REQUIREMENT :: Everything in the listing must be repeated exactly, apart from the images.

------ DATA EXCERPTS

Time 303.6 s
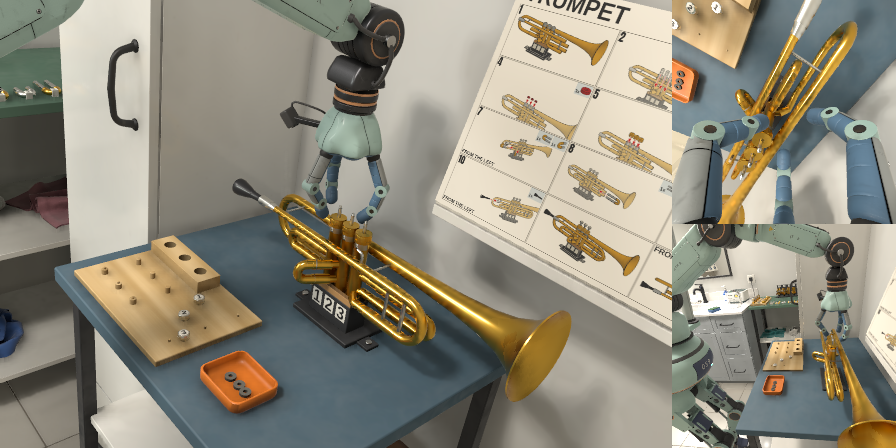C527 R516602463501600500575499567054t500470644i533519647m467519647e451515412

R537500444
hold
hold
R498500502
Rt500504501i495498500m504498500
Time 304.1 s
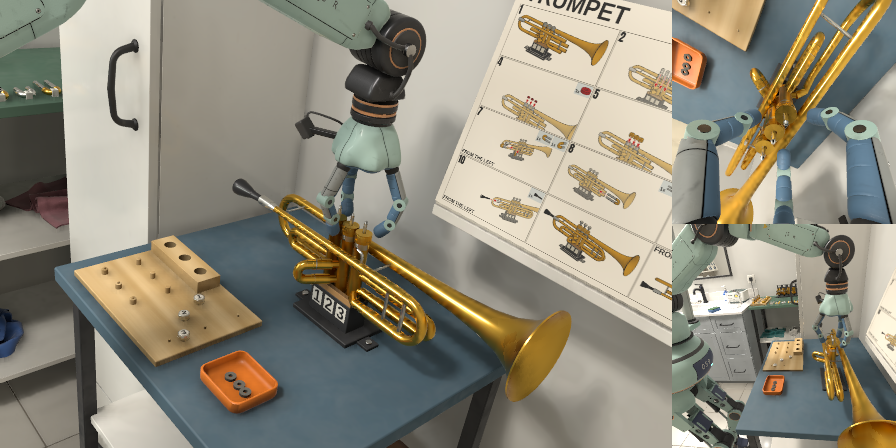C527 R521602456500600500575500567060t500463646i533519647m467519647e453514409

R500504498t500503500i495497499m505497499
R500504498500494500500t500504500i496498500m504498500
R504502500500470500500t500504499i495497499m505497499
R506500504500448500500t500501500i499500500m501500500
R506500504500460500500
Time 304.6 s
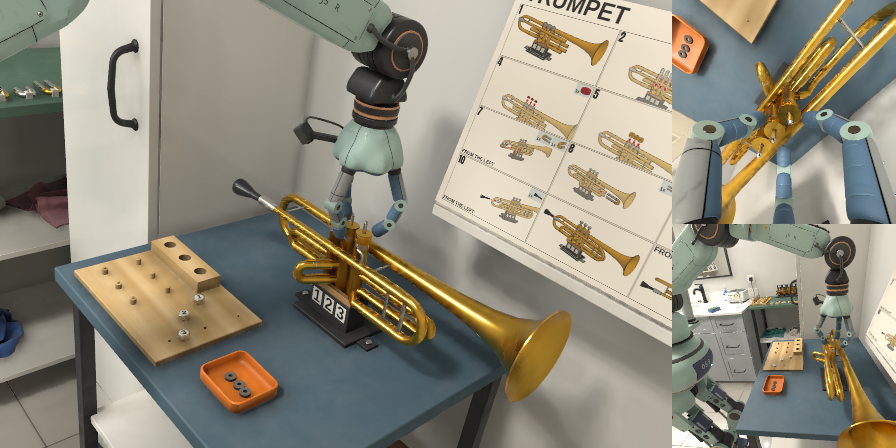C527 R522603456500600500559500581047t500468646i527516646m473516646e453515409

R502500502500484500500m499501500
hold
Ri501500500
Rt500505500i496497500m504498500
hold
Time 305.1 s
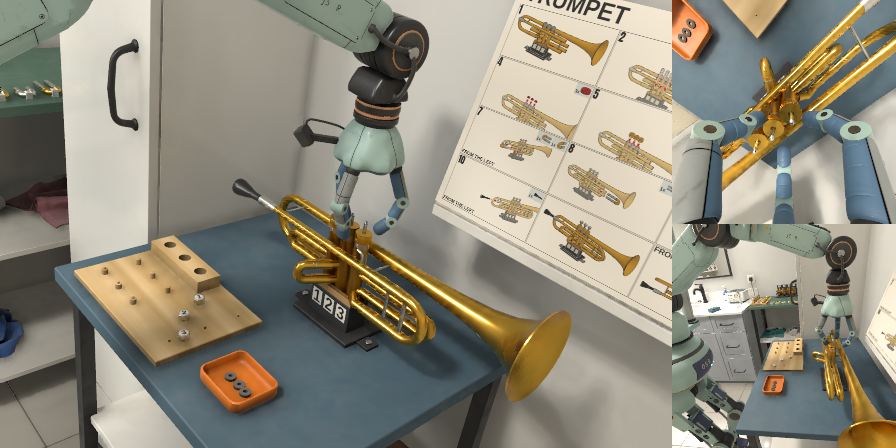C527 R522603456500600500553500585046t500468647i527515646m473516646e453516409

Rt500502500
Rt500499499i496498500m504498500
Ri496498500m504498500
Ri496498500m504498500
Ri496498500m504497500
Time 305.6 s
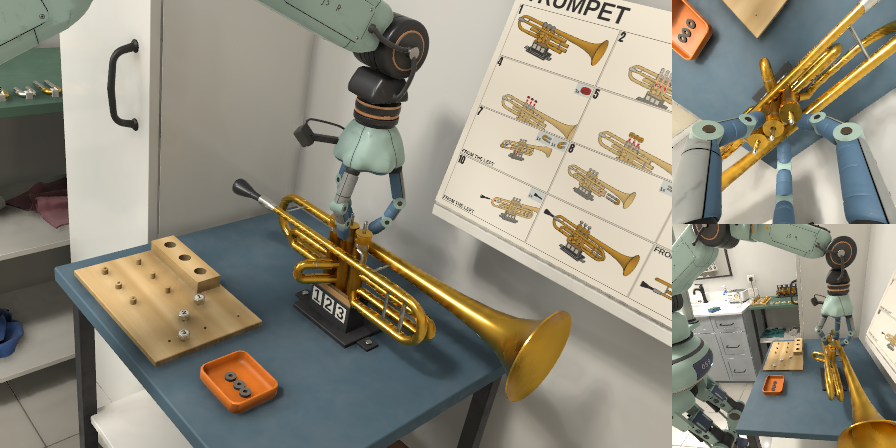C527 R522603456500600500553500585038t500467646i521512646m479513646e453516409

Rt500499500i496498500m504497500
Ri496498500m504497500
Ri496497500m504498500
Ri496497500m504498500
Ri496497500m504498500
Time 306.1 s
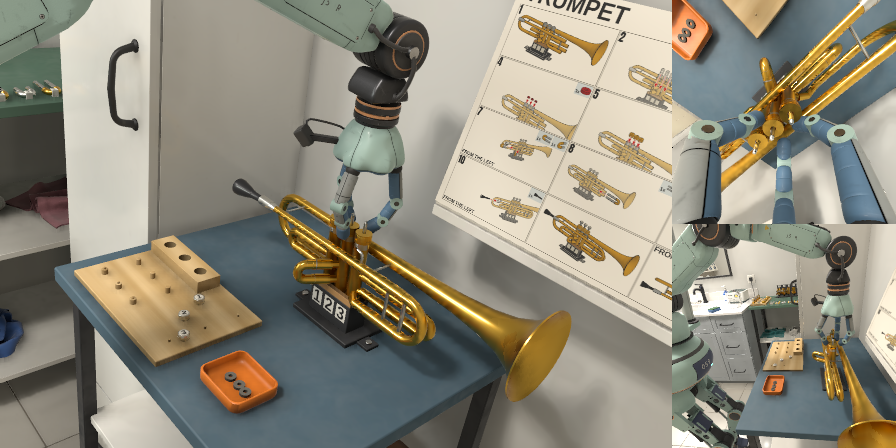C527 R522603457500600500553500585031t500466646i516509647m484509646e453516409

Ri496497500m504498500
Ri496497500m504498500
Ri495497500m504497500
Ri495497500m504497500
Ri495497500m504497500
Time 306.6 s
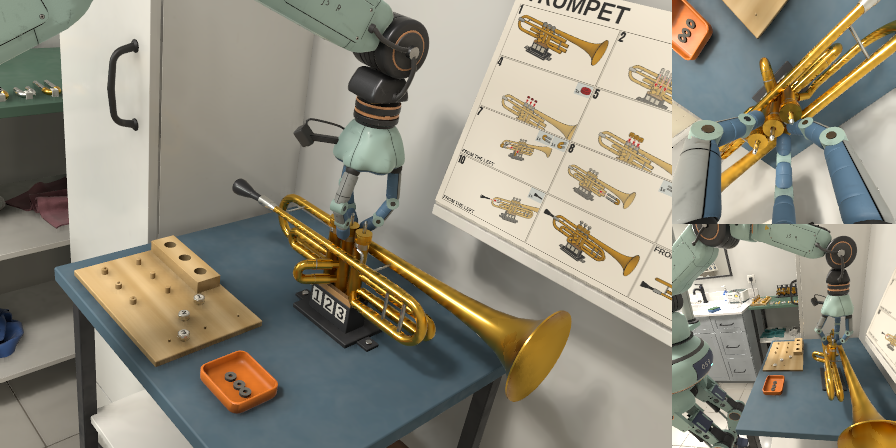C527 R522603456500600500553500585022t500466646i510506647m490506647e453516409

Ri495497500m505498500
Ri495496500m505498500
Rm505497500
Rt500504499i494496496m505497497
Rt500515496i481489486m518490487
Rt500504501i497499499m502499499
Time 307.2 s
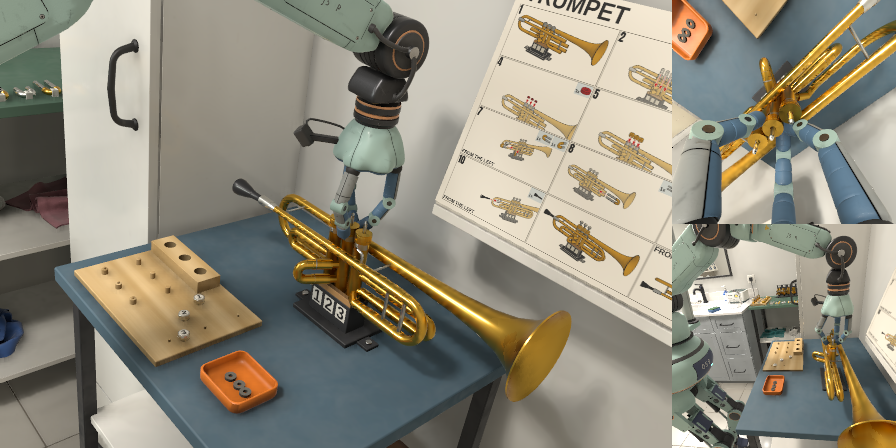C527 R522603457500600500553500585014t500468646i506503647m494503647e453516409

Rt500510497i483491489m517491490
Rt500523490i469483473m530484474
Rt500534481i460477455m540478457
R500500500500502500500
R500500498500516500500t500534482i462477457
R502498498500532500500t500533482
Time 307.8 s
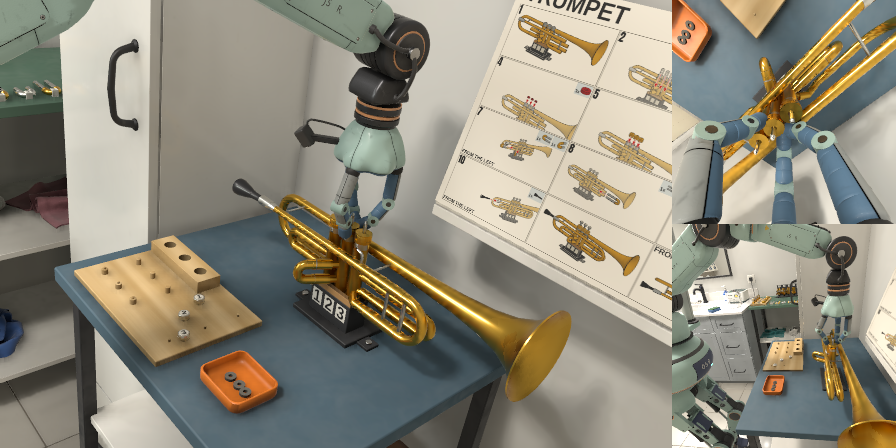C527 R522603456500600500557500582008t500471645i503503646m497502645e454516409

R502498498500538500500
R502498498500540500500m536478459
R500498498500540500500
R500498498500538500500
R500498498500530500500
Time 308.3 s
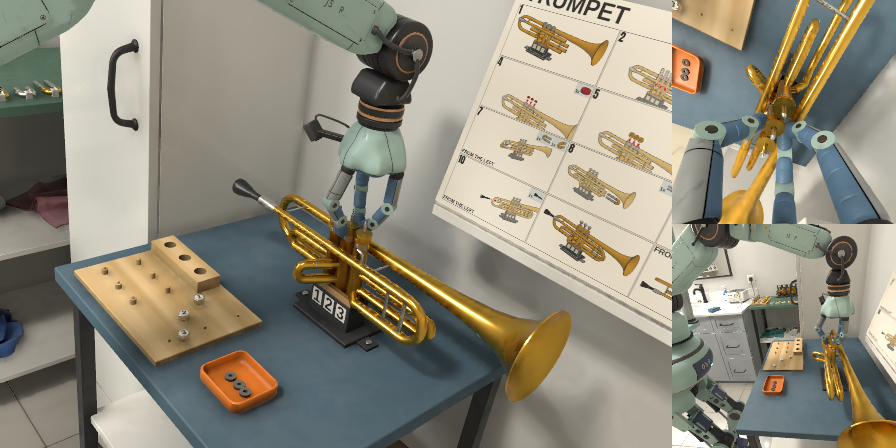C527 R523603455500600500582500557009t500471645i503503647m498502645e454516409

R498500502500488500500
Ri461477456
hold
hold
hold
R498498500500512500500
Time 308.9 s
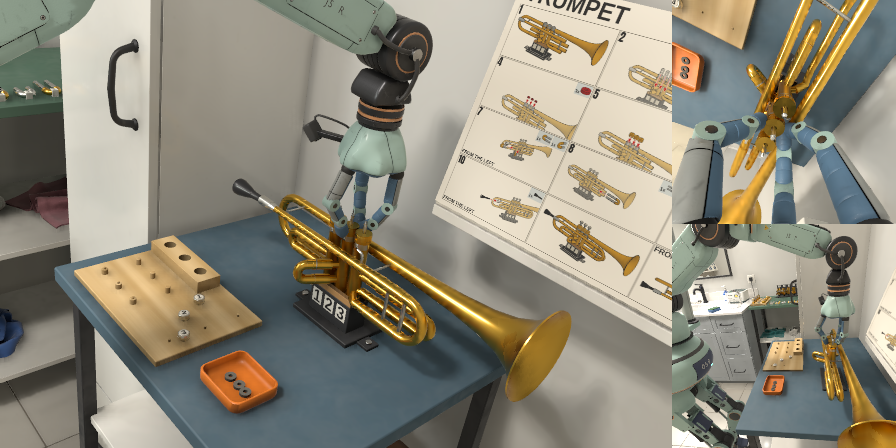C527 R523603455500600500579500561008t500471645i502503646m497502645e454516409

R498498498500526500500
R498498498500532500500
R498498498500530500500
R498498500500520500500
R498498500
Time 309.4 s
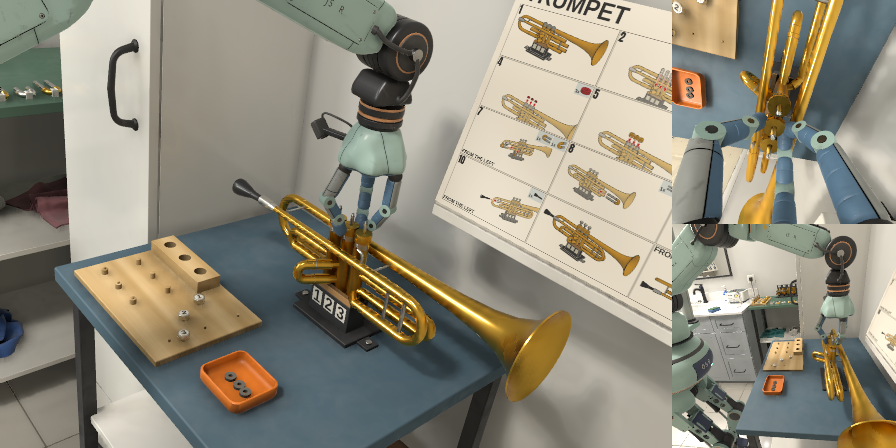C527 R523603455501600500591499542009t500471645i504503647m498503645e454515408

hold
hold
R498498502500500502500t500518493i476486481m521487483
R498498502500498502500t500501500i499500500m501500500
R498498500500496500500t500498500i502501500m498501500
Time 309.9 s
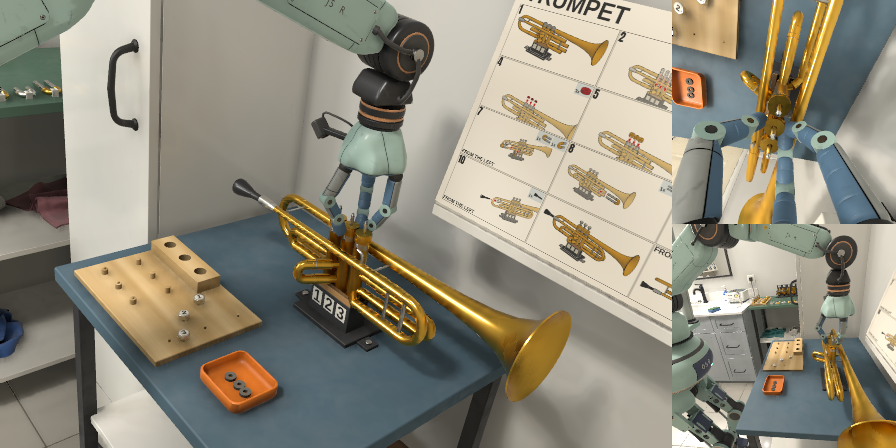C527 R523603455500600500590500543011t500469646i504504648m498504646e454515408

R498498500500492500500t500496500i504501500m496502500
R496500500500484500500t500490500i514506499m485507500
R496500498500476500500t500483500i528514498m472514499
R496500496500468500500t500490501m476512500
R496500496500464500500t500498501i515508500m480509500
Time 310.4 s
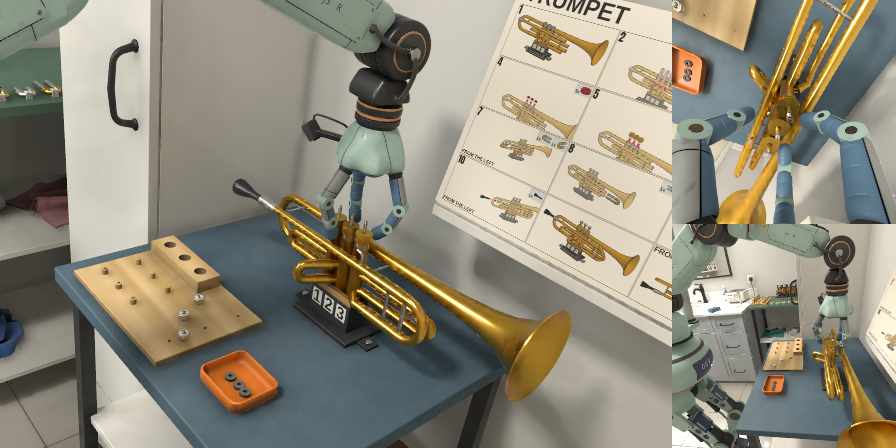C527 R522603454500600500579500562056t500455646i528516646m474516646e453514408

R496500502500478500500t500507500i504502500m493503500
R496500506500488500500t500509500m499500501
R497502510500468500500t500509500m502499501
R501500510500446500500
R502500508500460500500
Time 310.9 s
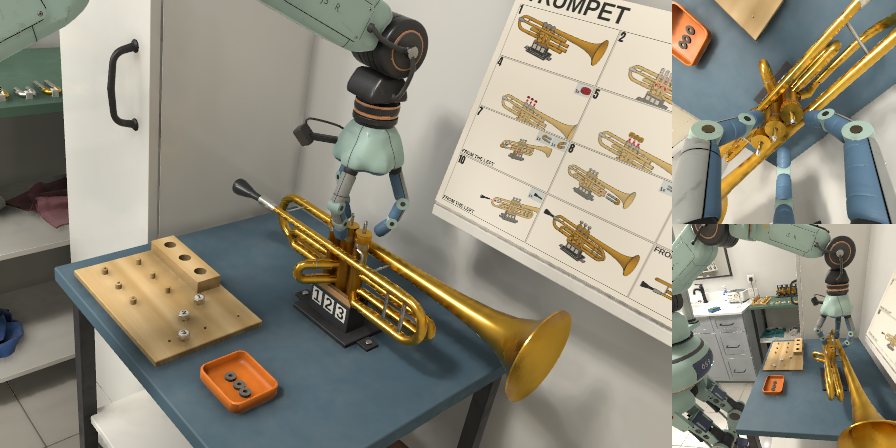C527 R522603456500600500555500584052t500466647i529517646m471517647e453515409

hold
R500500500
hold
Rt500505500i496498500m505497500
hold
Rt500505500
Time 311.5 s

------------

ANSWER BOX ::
Time 303.6 s
C527 R516602463501600500575499567054t500470644i533519647m467519647e451515412

R537500444
hold
hold
R498500502
Rt500504501i495498500m504498500
Time 304.1 s
C527 R521602456500600500575500567060t500463646i533519647m467519647e453514409

R500504498t500503500i495497499m505497499
R500504498500494500500t500504500i496498500m504498500
R504502500500470500500t500504499i495497499m505497499
R506500504500448500500t500501500i499500500m501500500
R506500504500460500500
Time 304.6 s
C527 R522603456500600500559500581047t500468646i527516646m473516646e453515409

R502500502500484500500m499501500
hold
Ri501500500
Rt500505500i496497500m504498500
hold
Time 305.1 s
C527 R522603456500600500553500585046t500468647i527515646m473516646e453516409

Rt500502500
Rt500499499i496498500m504498500
Ri496498500m504498500
Ri496498500m504498500
Ri496498500m504497500
Time 305.6 s
C527 R522603456500600500553500585038t500467646i521512646m479513646e453516409

Rt500499500i496498500m504497500
Ri496498500m504497500
Ri496497500m504498500
Ri496497500m504498500
Ri496497500m504498500
Time 306.1 s
C527 R522603457500600500553500585031t500466646i516509647m484509646e453516409

Ri496497500m504498500
Ri496497500m504498500
Ri495497500m504497500
Ri495497500m504497500
Ri495497500m504497500
Time 306.6 s
C527 R522603456500600500553500585022t500466646i510506647m490506647e453516409

Ri495497500m505498500
Ri495496500m505498500
Rm505497500
Rt500504499i494496496m505497497
Rt500515496i481489486m518490487
Rt500504501i497499499m502499499
Time 307.2 s
C527 R522603457500600500553500585014t500468646i506503647m494503647e453516409

Rt500510497i483491489m517491490
Rt500523490i469483473m530484474
Rt500534481i460477455m540478457
R500500500500502500500
R500500498500516500500t500534482i462477457
R502498498500532500500t500533482
Time 307.8 s
C527 R522603456500600500557500582008t500471645i503503646m497502645e454516409

R502498498500538500500
R502498498500540500500m536478459
R500498498500540500500
R500498498500538500500
R500498498500530500500
Time 308.3 s
C527 R523603455500600500582500557009t500471645i503503647m498502645e454516409

R498500502500488500500
Ri461477456
hold
hold
hold
R498498500500512500500
Time 308.9 s
C527 R523603455500600500579500561008t500471645i502503646m497502645e454516409

R498498498500526500500
R498498498500532500500
R498498498500530500500
R498498500500520500500
R498498500
Time 309.4 s
C527 R523603455501600500591499542009t500471645i504503647m498503645e454515408

hold
hold
R498498502500500502500t500518493i476486481m521487483
R498498502500498502500t500501500i499500500m501500500
R498498500500496500500t500498500i502501500m498501500
Time 309.9 s
C527 R523603455500600500590500543011t500469646i504504648m498504646e454515408

R498498500500492500500t500496500i504501500m496502500
R496500500500484500500t500490500i514506499m485507500
R496500498500476500500t500483500i528514498m472514499
R496500496500468500500t500490501m476512500
R496500496500464500500t500498501i515508500m480509500
Time 310.4 s
C527 R522603454500600500579500562056t500455646i528516646m474516646e453514408

R496500502500478500500t500507500i504502500m493503500
R496500506500488500500t500509500m499500501
R497502510500468500500t500509500m502499501
R501500510500446500500
R502500508500460500500
Time 310.9 s
C527 R522603456500600500555500584052t500466647i529517646m471517647e453515409

hold
R500500500
hold
Rt500505500i496498500m505497500
hold
Rt500505500
Time 311.5 s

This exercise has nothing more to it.